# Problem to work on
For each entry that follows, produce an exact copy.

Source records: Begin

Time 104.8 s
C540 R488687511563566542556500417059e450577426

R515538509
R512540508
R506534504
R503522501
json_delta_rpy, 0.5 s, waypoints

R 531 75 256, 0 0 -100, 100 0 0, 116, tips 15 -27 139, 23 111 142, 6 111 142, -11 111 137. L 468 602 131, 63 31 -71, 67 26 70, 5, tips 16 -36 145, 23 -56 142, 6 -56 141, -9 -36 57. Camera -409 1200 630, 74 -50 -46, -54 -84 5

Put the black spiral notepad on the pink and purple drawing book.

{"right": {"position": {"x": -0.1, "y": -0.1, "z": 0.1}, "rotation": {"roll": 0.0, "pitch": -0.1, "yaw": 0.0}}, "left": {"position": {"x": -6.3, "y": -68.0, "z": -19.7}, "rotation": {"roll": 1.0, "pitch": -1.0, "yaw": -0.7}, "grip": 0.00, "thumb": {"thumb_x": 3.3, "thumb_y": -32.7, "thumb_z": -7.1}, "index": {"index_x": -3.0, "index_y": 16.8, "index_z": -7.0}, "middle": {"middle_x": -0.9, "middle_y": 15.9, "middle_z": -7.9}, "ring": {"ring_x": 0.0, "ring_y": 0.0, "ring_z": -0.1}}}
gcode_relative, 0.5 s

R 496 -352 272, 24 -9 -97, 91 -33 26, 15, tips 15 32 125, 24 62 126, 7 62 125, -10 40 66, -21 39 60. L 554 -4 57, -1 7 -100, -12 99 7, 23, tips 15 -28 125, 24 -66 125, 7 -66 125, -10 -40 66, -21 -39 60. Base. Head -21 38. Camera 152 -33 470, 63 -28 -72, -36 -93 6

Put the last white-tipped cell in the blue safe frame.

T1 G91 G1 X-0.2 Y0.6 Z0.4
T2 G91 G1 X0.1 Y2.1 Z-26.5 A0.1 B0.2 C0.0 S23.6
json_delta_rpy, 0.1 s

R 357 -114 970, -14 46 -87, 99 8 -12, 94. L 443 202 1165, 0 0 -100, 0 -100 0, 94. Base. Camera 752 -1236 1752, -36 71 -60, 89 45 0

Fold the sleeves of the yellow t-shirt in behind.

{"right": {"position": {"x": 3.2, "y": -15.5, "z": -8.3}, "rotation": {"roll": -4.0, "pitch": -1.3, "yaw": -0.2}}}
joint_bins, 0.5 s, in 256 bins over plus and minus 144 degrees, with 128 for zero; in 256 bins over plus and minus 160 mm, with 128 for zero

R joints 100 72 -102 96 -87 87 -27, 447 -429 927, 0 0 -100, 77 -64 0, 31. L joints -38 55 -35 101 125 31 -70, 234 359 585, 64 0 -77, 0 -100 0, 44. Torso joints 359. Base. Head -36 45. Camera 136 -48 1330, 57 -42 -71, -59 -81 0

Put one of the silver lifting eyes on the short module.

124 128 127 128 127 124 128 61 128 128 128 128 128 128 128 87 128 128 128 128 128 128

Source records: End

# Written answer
Time 104.8 s
C540 R488687511563566542556500417059e450577426

R515538509
R512540508
R506534504
R503522501
json_delta_rpy, 0.5 s, waypoints

R 531 75 256, 0 0 -100, 100 0 0, 116, tips 15 -27 139, 23 111 142, 6 111 142, -11 111 137. L 468 602 131, 63 31 -71, 67 26 70, 5, tips 16 -36 145, 23 -56 142, 6 -56 141, -9 -36 57. Camera -409 1200 630, 74 -50 -46, -54 -84 5

Put the black spiral notepad on the pink and purple drawing book.

{"right": {"position": {"x": -0.1, "y": -0.1, "z": 0.1}, "rotation": {"roll": 0.0, "pitch": -0.1, "yaw": 0.0}}, "left": {"position": {"x": -6.3, "y": -68.0, "z": -19.7}, "rotation": {"roll": 1.0, "pitch": -1.0, "yaw": -0.7}, "grip": 0.00, "thumb": {"thumb_x": 3.3, "thumb_y": -32.7, "thumb_z": -7.1}, "index": {"index_x": -3.0, "index_y": 16.8, "index_z": -7.0}, "middle": {"middle_x": -0.9, "middle_y": 15.9, "middle_z": -7.9}, "ring": {"ring_x": 0.0, "ring_y": 0.0, "ring_z": -0.1}}}
gcode_relative, 0.5 s

R 496 -352 272, 24 -9 -97, 91 -33 26, 15, tips 15 32 125, 24 62 126, 7 62 125, -10 40 66, -21 39 60. L 554 -4 57, -1 7 -100, -12 99 7, 23, tips 15 -28 125, 24 -66 125, 7 -66 125, -10 -40 66, -21 -39 60. Base. Head -21 38. Camera 152 -33 470, 63 -28 -72, -36 -93 6

Put the last white-tipped cell in the blue safe frame.

T1 G91 G1 X-0.2 Y0.6 Z0.4
T2 G91 G1 X0.1 Y2.1 Z-26.5 A0.1 B0.2 C0.0 S23.6
json_delta_rpy, 0.1 s

R 357 -114 970, -14 46 -87, 99 8 -12, 94. L 443 202 1165, 0 0 -100, 0 -100 0, 94. Base. Camera 752 -1236 1752, -36 71 -60, 89 45 0

Fold the sleeves of the yellow t-shirt in behind.

{"right": {"position": {"x": 3.2, "y": -15.5, "z": -8.3}, "rotation": {"roll": -4.0, "pitch": -1.3, "yaw": -0.2}}}
joint_bins, 0.5 s, in 256 bins over plus and minus 144 degrees, with 128 for zero; in 256 bins over plus and minus 160 mm, with 128 for zero

R joints 100 72 -102 96 -87 87 -27, 447 -429 927, 0 0 -100, 77 -64 0, 31. L joints -38 55 -35 101 125 31 -70, 234 359 585, 64 0 -77, 0 -100 0, 44. Torso joints 359. Base. Head -36 45. Camera 136 -48 1330, 57 -42 -71, -59 -81 0

Put one of the silver lifting eyes on the short module.

124 128 127 128 127 124 128 61 128 128 128 128 128 128 128 87 128 128 128 128 128 128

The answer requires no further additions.